Tetapi ada juga pihak yang tak berkenan dengan repertoire yang dipentaskan SDM. Gubernur DKI Jakarta periode 1987-1992, Letjen (Purn) Wiyogo Atmodarminto, salah satunya.
“Pernah kita lagi mainkan (karya) Beca 2 tahun 1988 di Graha Bakti Budaya, yang nonton ada Pak Wiyogo. Kita kaget pas Pak Wiyogo mau nonton. Kita sudah mengira dia bakal ngamuk, sementara Pak Wiyogo kan waktu itu mensubsidi IKJ juga.
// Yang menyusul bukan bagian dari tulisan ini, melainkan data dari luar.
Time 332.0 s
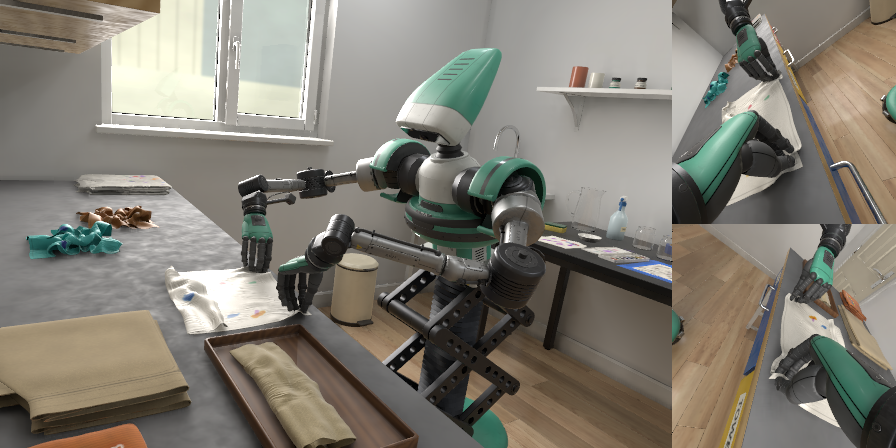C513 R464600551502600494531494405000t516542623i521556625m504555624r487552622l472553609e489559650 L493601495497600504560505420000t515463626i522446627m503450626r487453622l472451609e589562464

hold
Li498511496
Benar saja, enggak sampai 10 menit (pementasan), dia keluar. Enggak tahan sama kritiknya," ucap Yayu.
Baca juga: Perempuan dalam Teater Bung Karno
Namun semaraknya seni pantomim bukan berarti SDM bisa terus-menerus menyajikan pementasan dengan produksi besar. Ada kalanya mereka harus “ngamen” hanya untuk menyambung hidup sembari menyelesaikan kuliah.
“Waktu 1980-an saya masih main di jalanan. Kadang di Pasar Baru, main di hotel, di mana-mana. Dari situ kita bisa makan waktu kuliah. Mas Sena, Mas Didi atau saya juga kadang tampil tunggal atau mereka tampil berdua di night club, menghibur orang mabuk. Kalau enggak lucu disuruh turun (panggung). Tapi kita main di depan orang mabuk jadi melatih mental juga dengan penonton yang keras-keras, yang lempar gelas. Wah zaman itu kencang (kerasnya),” ujar Yayu sambil geleng-geleng kepala.
Saat itu, lanjut Yayu, masih sangat sulit bagi seorang aktor pantomim jika hanya menggantungkan hidup dari pantomim belaka. Tak ayal banyak anggota SDM, termasuk dirinya, akhirnya juga terjun ke industri film. Pun sepeninggal Sena dan Didi, Yayu mengaku kesulitan untuk membangkitkan gairah pantomim seperti dahulu.
“Ke depannya iya (ingin pentas lagi), cuma ketika (SDM) turun ke saya, karena enggak seperti zaman dulu lagi, agak sulit. Dulu kita bisa berdarah-darah. Dulu semua mahasiswa kan. Kalau konsumsinya hanya bubur kacang hijau dan teh manis sudah bikin kita bahagia. Sekarang enggak mungkin lagi. Makanya ketika bikin repertoire, saya sudah harus berpikir bagaimana mereka makan. Minimal makan dulu, gaji belum. Belum bisa kayak Teater Koma yang sudah digaji,” tandas Yayu.